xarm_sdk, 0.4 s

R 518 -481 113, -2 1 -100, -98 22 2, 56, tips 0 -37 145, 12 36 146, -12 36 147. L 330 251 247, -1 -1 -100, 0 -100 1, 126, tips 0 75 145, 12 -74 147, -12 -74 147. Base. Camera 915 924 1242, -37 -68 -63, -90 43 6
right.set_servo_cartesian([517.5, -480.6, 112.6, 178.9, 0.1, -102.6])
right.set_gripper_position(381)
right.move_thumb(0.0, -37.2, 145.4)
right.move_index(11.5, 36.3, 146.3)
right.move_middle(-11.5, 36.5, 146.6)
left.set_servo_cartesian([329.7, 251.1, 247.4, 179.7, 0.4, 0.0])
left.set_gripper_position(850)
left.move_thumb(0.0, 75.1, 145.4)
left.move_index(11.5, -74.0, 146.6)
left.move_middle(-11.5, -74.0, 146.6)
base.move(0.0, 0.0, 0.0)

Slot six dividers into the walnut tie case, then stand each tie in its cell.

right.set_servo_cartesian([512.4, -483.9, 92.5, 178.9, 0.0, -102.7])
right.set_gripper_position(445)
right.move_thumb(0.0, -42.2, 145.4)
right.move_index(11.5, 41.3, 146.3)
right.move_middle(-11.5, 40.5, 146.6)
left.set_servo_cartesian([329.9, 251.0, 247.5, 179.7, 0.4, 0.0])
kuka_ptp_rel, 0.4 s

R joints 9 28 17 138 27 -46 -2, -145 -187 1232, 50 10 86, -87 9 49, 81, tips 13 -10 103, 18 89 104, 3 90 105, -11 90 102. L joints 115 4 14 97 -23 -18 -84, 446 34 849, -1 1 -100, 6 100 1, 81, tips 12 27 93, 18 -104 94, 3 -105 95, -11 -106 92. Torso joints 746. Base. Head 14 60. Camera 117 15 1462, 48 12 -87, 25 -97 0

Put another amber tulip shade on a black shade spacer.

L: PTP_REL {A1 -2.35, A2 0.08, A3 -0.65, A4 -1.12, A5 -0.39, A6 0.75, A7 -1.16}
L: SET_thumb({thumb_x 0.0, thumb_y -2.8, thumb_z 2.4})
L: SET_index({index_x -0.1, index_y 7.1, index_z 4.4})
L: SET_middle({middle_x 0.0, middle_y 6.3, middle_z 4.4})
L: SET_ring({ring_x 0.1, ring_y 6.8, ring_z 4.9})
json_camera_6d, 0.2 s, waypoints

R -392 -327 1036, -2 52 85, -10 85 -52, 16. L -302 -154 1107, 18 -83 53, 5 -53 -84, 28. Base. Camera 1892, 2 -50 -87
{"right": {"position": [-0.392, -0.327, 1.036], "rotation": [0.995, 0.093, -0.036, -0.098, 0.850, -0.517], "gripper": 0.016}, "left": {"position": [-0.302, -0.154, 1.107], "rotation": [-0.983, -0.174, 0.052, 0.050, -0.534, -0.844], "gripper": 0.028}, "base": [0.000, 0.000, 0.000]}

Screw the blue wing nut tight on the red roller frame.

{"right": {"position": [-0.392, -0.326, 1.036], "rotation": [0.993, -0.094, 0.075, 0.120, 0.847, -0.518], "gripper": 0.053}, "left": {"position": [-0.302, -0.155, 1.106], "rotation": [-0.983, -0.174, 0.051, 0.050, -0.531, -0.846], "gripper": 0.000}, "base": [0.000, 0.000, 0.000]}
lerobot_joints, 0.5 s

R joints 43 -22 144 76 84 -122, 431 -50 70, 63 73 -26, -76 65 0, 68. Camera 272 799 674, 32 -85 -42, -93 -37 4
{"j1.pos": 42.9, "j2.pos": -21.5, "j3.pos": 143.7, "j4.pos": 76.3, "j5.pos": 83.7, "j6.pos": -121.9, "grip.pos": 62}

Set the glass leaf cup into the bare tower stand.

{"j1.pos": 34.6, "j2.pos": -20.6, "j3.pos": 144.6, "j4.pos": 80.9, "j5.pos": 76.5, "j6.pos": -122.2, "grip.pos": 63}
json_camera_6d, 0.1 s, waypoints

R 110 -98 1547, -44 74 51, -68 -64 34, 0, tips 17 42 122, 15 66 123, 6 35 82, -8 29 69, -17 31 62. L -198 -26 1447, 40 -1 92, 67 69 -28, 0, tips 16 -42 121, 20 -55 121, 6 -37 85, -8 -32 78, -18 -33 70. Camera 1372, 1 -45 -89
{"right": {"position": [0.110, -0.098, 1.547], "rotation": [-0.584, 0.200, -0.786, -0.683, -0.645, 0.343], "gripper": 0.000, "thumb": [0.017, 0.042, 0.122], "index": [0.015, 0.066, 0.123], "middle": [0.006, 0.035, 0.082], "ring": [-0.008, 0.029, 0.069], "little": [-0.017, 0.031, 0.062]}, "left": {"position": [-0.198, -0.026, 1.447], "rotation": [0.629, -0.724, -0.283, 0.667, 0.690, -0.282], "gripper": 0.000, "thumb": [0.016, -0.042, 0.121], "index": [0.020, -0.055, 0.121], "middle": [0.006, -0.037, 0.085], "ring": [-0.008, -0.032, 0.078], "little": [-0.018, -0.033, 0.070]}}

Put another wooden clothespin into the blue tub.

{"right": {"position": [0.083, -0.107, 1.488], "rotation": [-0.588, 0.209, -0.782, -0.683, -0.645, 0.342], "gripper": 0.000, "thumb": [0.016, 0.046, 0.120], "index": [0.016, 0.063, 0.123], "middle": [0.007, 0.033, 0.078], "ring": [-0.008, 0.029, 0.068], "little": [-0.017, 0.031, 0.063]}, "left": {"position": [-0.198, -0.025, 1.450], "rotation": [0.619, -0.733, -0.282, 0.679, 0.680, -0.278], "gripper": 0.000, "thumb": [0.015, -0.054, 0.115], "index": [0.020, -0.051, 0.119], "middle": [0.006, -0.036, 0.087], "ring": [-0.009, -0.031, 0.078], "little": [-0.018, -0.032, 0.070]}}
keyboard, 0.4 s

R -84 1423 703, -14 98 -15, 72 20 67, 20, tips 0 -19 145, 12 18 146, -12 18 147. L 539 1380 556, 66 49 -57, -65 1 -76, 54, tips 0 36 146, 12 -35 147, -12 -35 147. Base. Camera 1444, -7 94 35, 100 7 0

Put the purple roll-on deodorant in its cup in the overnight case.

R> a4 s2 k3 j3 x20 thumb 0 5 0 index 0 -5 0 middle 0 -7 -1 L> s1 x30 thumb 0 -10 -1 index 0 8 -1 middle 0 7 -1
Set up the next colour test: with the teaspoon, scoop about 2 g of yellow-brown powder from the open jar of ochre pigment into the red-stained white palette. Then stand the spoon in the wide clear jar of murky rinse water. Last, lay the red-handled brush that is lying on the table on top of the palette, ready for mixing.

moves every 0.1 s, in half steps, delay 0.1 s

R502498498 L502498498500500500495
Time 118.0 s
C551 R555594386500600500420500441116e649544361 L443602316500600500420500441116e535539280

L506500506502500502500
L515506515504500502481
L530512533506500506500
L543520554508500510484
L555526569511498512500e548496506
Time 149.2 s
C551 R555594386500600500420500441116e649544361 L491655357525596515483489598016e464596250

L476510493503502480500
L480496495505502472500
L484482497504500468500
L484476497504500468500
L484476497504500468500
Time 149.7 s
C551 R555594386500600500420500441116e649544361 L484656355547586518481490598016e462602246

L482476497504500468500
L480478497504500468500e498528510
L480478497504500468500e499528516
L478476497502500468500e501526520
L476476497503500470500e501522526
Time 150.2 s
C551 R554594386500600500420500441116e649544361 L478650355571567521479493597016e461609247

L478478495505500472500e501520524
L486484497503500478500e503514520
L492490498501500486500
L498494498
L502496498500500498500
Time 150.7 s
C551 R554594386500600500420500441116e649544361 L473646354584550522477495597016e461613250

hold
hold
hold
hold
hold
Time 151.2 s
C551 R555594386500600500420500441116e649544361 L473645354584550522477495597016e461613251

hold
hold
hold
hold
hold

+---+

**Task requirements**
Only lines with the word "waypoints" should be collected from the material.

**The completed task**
json_camera_6d, 0.2 s, waypoints
json_camera_6d, 0.1 s, waypoints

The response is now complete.